Particles with 160:2, 120:2, 100:2, and 50:2 POPC:Δ40APOA1 were simulated for 10 ns, 5 ns, 7 ns, and 5 ns, respectively, using an AA force field [95]. Starting from the particle with 160 lipids, the lipids were removed incrementally to generate the initial configurations of the smaller particles. The tertiary structure of proteins in 120:2 POPC:Δ40APOA1 resembled the crystal structure of the lipid-free Δ43APOA1 [96]. This particle was simulated with three more initial configurations for up to 4 ns, obtained from different lipid reduction methods, all of which yielded similar protein structures.

The first CG simulation of a nanodisc was carried out by Shih et al. [97] The nanodisc was composed of 160 DPPC lipids and a double belt of MSP, and was simulated for 62.5 ns at 300 K, for 100 ns at 323 K, and for 285 ns at 353 K. The simulations confirmed the reliability of the CG model in maintaining the shape of particles and in reproducing the overall structural features of discoidal HDL. The self-assembly of nanodisc was also investigated in three simulations at 323 K with three different initial configurations for 1 μs, 1.5 μs, and 1.5 μs. The proteins covered the lipid assembly in all three simulations, but no protein–protein interaction was observed to initiate the formation of a double belt. The structures slightly resembled a picket fence arrangement. The protein–lipid–water CG model in this study [97] was an extension of a previous [98] lipid–water CG model. Shih et al. [99] improved the CG model and used it in three series of simulations. 1) Three double belt configurations of MSP variants each encircling a nanodisc of 160 DPPC lipids were simulated for 500 ns. MSP1 was shown to be too large to fit around such a nanodisc, and as a result its terminal ends overlapped. MSP1 Δ(1–22), in contrast, showed a gap between the terminal ends. MSP1 Δ(1–11) showed no mismatch between its length and the circumference of the nanodisc. 2) A head-to-tail picket fence initial configuration of MSP1 evolved to a belt-like structure in 1 μs. 3) Self-assembly simulations with two replicas suggested that lipids and proteins aggregate in about 1 μs, but a longer time is required for optimization of protein structure. A 2 μs-long CG simulation lent further insight to the role of cholate molecules in disassembling of nanodiscs that were initially stabilized by MSPs [65]. The molecules migrate to the disc edge, insert between the proteins and the lateral surface of the disc, and disrupt the protein-lipid assembly.

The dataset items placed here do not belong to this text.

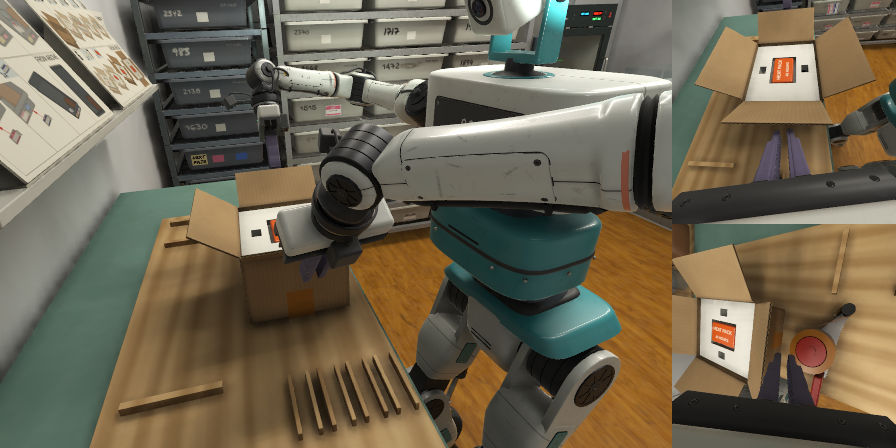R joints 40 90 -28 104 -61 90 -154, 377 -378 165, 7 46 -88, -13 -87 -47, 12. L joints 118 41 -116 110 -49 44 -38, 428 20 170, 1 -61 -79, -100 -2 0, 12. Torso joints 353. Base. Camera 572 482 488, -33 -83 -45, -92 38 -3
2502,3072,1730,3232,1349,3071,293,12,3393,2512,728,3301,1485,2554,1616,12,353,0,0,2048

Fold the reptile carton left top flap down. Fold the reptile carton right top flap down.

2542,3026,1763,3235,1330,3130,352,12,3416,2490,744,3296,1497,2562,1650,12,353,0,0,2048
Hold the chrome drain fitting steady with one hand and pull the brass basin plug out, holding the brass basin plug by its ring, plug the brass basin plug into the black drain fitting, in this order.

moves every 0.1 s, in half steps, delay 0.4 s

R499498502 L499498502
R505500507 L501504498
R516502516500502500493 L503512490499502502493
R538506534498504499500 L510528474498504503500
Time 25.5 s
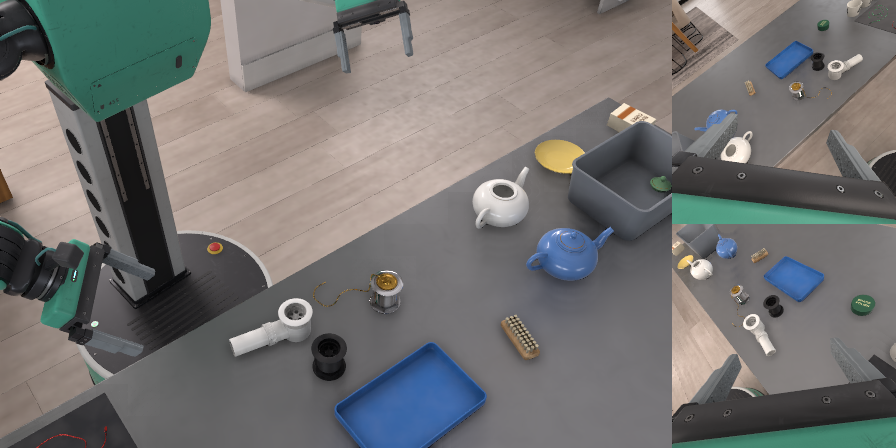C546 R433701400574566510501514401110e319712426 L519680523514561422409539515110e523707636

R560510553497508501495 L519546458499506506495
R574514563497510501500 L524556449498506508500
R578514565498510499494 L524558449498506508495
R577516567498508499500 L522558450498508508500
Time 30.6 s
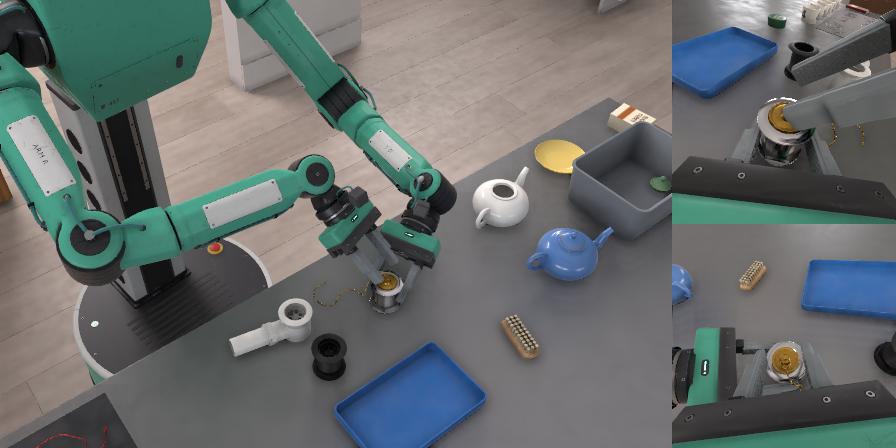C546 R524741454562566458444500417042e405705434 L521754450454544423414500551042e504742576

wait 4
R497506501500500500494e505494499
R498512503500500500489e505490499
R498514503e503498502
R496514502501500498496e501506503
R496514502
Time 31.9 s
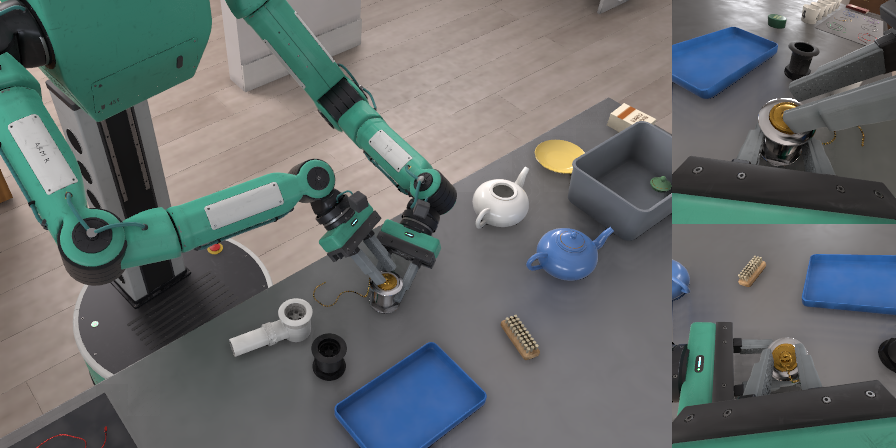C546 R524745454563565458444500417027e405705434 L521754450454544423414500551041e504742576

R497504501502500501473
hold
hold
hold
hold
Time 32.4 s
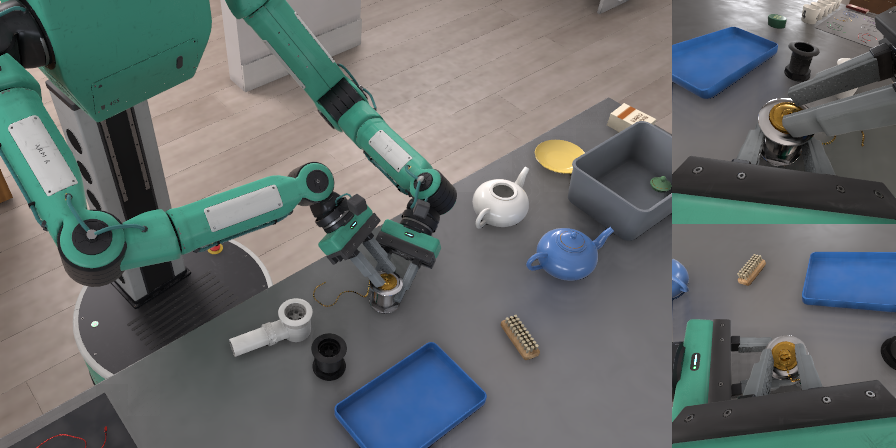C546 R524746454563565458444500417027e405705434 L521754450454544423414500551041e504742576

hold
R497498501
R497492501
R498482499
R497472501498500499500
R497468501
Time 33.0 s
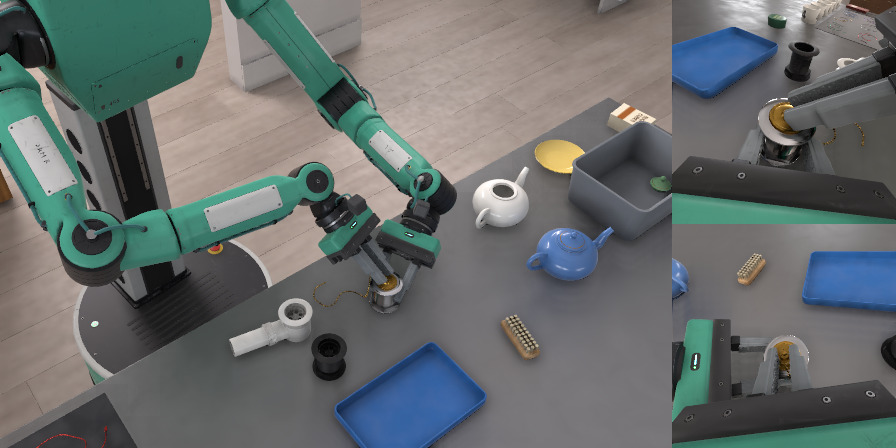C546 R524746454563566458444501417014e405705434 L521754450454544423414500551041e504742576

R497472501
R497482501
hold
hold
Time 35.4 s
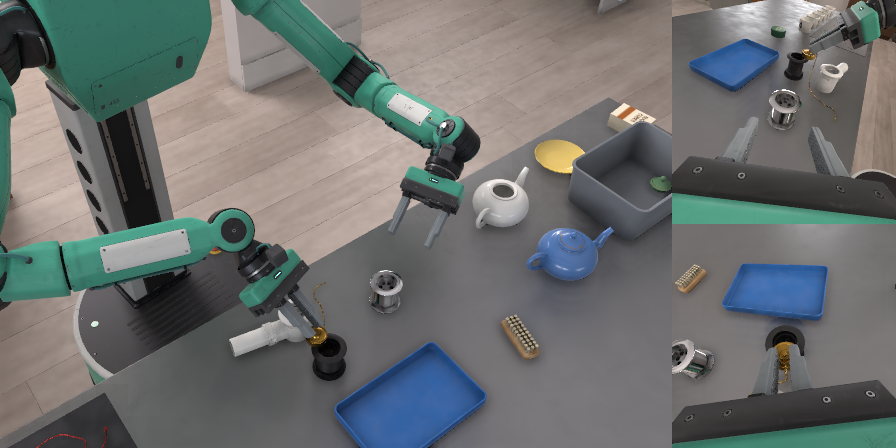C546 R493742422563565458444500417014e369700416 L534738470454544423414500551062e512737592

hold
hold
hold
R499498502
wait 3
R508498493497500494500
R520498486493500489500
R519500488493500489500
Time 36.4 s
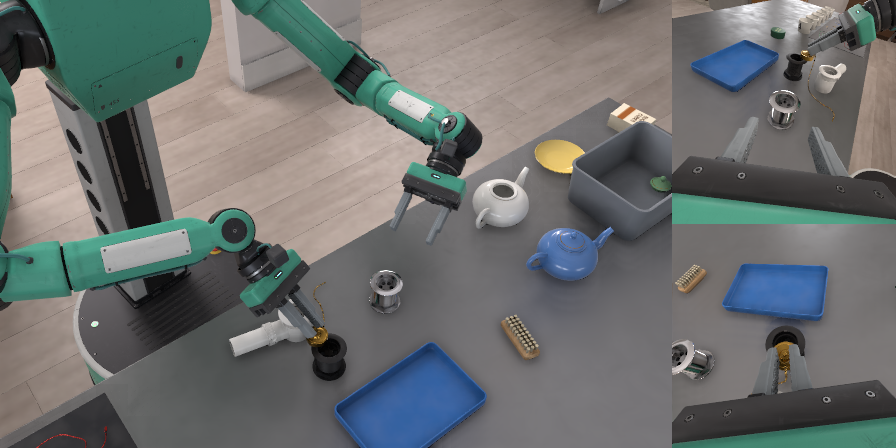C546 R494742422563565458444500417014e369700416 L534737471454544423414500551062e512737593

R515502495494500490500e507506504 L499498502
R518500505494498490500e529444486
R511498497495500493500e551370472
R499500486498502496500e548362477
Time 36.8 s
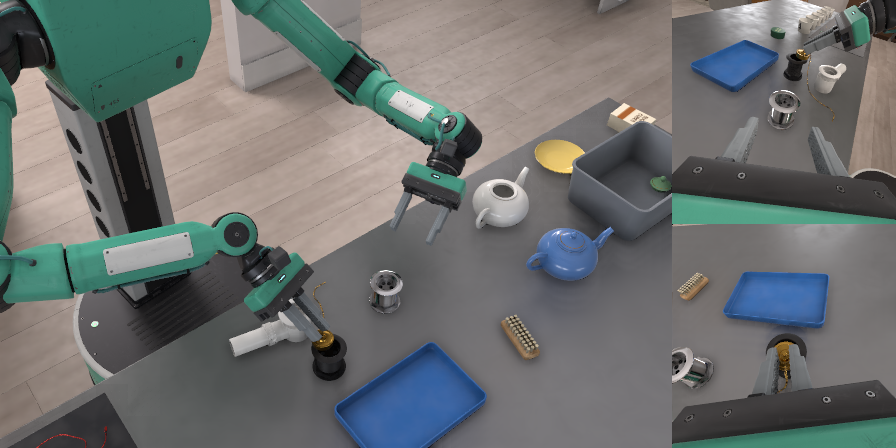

Hydrogen-deuterium exchange mass spectrometry combined with homology modelling (but no dynamics) yielded the solar flare model, wherein residues 159–180 of each APOA1 form a protruding solvent-exposed (akin to solar flare) loop [100]. This configuration generated interest because it was suggested to activate LCAT. However, the solar flare regions collapsed onto the disc in 10 ns AA and 700 ns CG simulations [101], raising concerns with the model. A subsequent study [3] also questioned the significance of this region as LCAT activator, although the debate still continues [102].

The stability of discoidal HDL was studied by six 20 ns-long AA simulations of 100:2 POPC:Δ40APOA1 at 500 K [83]. The high temperature caused the bilayer to expand by 40% and the helicity of proteins to decrease from 95% to 72%. The helicity and stability of salt bridges in the central region of proteins (helices 4–6) were unaffected, whereas the terminal ends (helices 1 and 10) were mobile, giving rise to different tertiary structures.

Four 20 ns-long AA MDSA followed by a 20 μs-long (scaled time) CG simulation had major implications for mechanisms of LCAT activation [103]. The two overlapped helices in the double belt, i.e. residues 121–142, present a hydrophobic tunnel at the juxtaposed residues G129. The sn-2 methyl ends of POPC lipids were exposed to the surrounding solvent through the tunnel in three out of four MDSA replicas. The CG simulation showed that the hydroxyl group of UC can also contact the solvent through the tunnel. These observations lead to the hypothesis that the tunnel facilitates the esterification of UC by LCAT.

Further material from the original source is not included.